Class DisableKinesisStreamingDestinationRequest

Container for the parameters to the DisableKinesisStreamingDestination operation. Stops replication from the DynamoDB table to the Kinesis data stream. This is done without deleting either of the resources.

Class DisableKinesisStreamingDestinationResponse

This is the response object from the DisableKinesisStreamingDestination operation.

Class DuplicateItemException

There was an attempt to insert an item with the same primary key as an item that already exists in the DynamoDB table.

Class DynamoDBv2PaginatorFactory

Paginators for the DynamoDBv2 service

Class EnableKinesisStreamingConfiguration

Enables setting the configuration for Kinesis Streaming.

Class EnableKinesisStreamingDestinationRequest

Container for the parameters to the EnableKinesisStreamingDestination operation. Starts table data replication to the specified Kinesis data stream at a timestamp chosen during the enable workflow. If this operation doesn't return results immediately, use DescribeKinesisStreamingDestination to check if streaming to the Kinesis data stream is ACTIVE.

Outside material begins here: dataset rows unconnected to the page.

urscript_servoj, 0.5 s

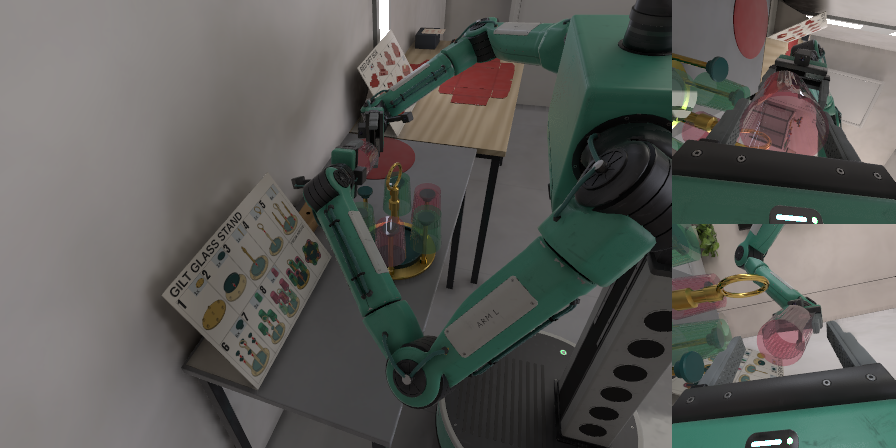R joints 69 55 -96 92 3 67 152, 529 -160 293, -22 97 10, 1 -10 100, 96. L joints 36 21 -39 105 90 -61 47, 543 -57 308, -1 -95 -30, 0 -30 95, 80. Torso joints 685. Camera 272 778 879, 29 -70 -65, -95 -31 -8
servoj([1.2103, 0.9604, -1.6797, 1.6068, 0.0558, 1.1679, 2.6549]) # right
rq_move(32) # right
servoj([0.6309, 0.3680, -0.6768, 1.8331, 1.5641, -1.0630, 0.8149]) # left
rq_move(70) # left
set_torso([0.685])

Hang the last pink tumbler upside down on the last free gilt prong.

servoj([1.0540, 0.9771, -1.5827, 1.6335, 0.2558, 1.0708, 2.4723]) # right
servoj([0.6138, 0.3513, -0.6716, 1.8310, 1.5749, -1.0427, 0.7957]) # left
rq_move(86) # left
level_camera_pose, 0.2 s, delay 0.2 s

Class EnableKinesisStreamingDestinationResponse

This is the response object from the EnableKinesisStreamingDestination operation.

Class Endpoint

An endpoint information details.

Class ExecuteStatementRequest

Container for the parameters to the ExecuteStatement operation. This operation allows you to perform reads and singleton writes on data stored in DynamoDB, using PartiQL.

For PartiQL reads (SELECT statement), if the total number of processed items exceeds the maximum dataset size limit of 1 MB, the read stops and results are returned to the user as a LastEvaluatedKey value to continue the read in a subsequent operation. If the filter criteria in WHERE clause does not match any data, the read will return an empty result set.

A single SELECT statement response can return up to the maximum number of items (if using the Limit parameter) or a maximum of 1 MB of data (and then apply any filtering to the results using WHERE clause). If LastEvaluatedKey is present in the response, you need to paginate the result set. If NextToken is present, you need to paginate the result set and include NextToken.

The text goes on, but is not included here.